Q: One of the things that’s made it more popular is advances in the equipment, like needles and introducer sheaths and things like that. Things have gotten smaller. Does it need to get better?
Dr. Hall: Everything in cardiology needs to get better, but certainly industry and clinicians are driving to do that and we will continue to see improvements. In our initial transradial experience, the equipment we had was basically designed for the femoral approach and we had more spasm then, we had more complex cases, cases took longer. And then once we were able to get in, our ability to intervene in these patients was limited due to our guiding catheter size and the balloon and wire technologies. Now it is very easy both femorally and transradially to do interventions, to go through a 6F or a 5F guide, even complex procedures through these smaller guides is now more the mainstay. So as industry has continued to supply us with improved product we’ve been able to translate that into better clinical utility.

Q: It’s been said that the increased use of transradial and the motivation for cardiologists to learn the technique is going to be patient-driven, as people start to learn that they can get these procedures done with less pain, less morbidity, quicker recovery.

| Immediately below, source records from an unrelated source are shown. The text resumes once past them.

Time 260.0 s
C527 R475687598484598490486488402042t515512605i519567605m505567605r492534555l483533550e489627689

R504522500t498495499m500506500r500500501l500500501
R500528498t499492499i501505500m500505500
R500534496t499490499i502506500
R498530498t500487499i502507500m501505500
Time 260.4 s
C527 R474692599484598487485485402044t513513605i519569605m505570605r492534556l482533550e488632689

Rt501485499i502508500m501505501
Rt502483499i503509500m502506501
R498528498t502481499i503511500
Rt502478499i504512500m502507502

Dr. Hall: Early on in our experience we've known that patients really appreciated the transradial approach vs. the transfemoral approach. It was more comfortable for them, especially the early ambulation. They really preferred the transradial approach and once they had it done, they would request it. And the way we would build some of the practice was word-of-mouth. They would go to church or the grocery store or within their own family, such that people would be referred in because they knew we could do it transradially. Nowadays with the vast amount of information and access to the internet and sites such as Angioplasty.Org, patients can get volumes of information virtually with a few clicks of the mouse. So we're excited to see the American public becoming a better educated consumer of healthcare and will hopefully help drive the transradial technique as well.

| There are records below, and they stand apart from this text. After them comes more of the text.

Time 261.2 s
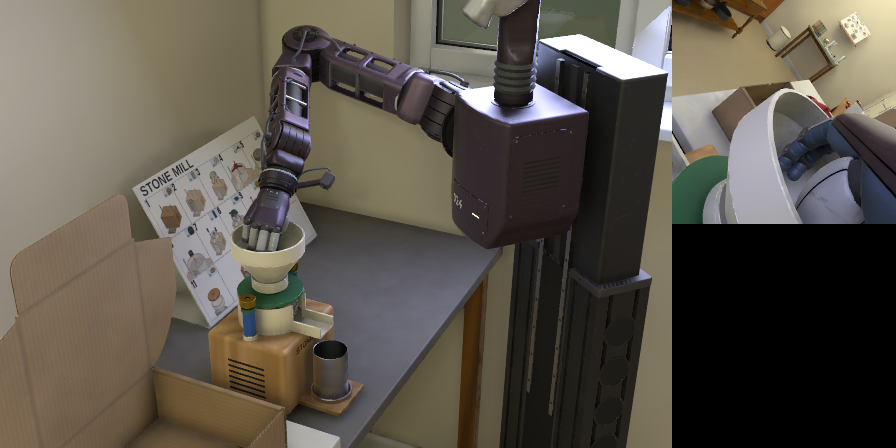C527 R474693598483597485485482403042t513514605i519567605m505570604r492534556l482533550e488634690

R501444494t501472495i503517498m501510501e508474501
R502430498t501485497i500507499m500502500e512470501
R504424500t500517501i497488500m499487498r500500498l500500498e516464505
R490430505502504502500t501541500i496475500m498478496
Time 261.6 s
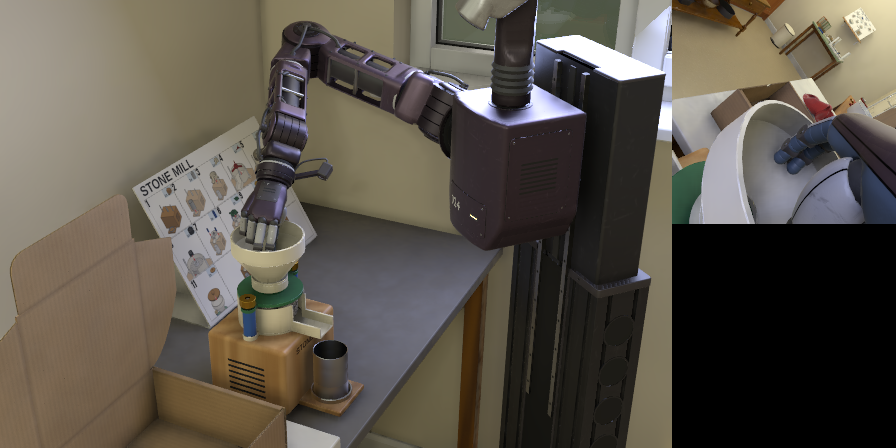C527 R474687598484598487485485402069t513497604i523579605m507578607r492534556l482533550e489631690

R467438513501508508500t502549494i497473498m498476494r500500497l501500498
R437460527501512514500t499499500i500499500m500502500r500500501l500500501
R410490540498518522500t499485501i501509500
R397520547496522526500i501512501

Q: Where do you see things going in the immediate future?
Dr. Hall: I think that it is important in the United States with the changes in healthcare that we need, as physicians and clinicians, to partner with the hospitals and hospital administration, bringing in new technologies, new techniques, what have you. It really needs to be a joint venture. It is no longer just the patient and the doctor demanding this. We have to make sure we're doing the right thing short and long term from both a clinical standpoint but also a financial standpoint. I think that we're all feeling that pressure. Perhaps we're a little late and behind the curve in feeling that pressure compared to the rest of the world. But that's one of the focuses of the Transradial Summit that we're putting on in Indianapolis: to help hospital administrators understand this new technique, so that when a young physician comes back and says, "I want to do transradial," we hopefully will lower the barriers to adoption. The hospital administrator will say, "Yes. I've heard about that and understand the advantages to the patient and the advantages to my facilities. Let's work on this together and develop a multidisciplinary team approach, involving hospital staff, the clinicians, the patients as well as hospital administration.”

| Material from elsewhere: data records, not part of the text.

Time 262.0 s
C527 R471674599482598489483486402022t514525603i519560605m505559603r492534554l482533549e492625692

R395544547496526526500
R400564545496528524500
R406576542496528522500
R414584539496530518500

Along those lines I would also like to point out that, as you know, there are many industrial companies out there with transradial products. But quite frankly, the profit margins on these small products are fairly small. We aren't talking about drug-eluting stents or new hip prostheses, or percutaneous aortic valves – these transradial items are fairly low profit things, yet industry has been very supportive of transradial. They are very excited at assisting us from an educational standpoint and getting the word out, and supporting our educational symposia, even though it might not translate into selling more products for them. And I think that we often malign industry and give them a bad rap. I think that this is a case where industry is going above and beyond in helping with educational support and they need a pat on the back because I think they deserve it.

This interview was conducted in April 2011 by Burt Cohen of Angioplasty.Org.